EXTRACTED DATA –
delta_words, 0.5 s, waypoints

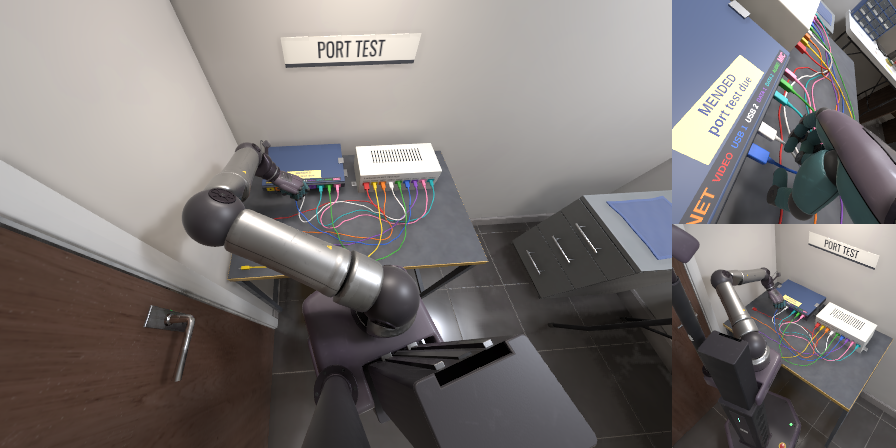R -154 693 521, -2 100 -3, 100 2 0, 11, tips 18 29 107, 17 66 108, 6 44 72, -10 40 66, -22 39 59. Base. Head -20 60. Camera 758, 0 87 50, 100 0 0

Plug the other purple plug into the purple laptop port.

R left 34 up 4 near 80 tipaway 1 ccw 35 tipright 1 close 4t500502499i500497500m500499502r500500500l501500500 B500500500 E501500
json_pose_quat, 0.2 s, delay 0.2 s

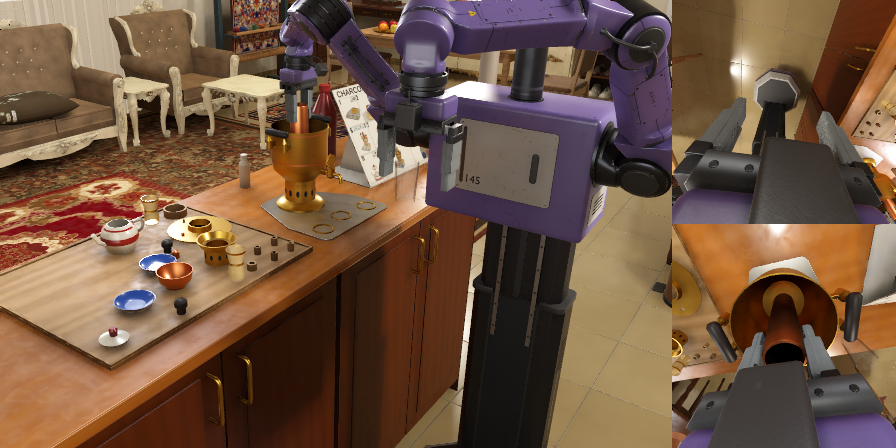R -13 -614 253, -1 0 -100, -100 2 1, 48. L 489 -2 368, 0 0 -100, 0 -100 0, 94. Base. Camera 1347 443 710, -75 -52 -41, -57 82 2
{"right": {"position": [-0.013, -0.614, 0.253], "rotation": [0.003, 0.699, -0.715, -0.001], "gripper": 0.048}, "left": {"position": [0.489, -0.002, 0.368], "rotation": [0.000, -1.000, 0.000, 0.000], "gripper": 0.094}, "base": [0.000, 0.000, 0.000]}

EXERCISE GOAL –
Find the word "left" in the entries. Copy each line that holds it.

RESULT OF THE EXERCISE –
R left 34 up 4 near 80 tipaway 1 ccw 35 tipright 1 close 4t500502499i500497500m500499502r500500500l501500500 B500500500 E501500
{"right": {"position": [-0.013, -0.614, 0.253], "rotation": [0.003, 0.699, -0.715, -0.001], "gripper": 0.048}, "left": {"position": [0.489, -0.002, 0.368], "rotation": [0.000, -1.000, 0.000, 0.000], "gripper": 0.094}, "base": [0.000, 0.000, 0.000]}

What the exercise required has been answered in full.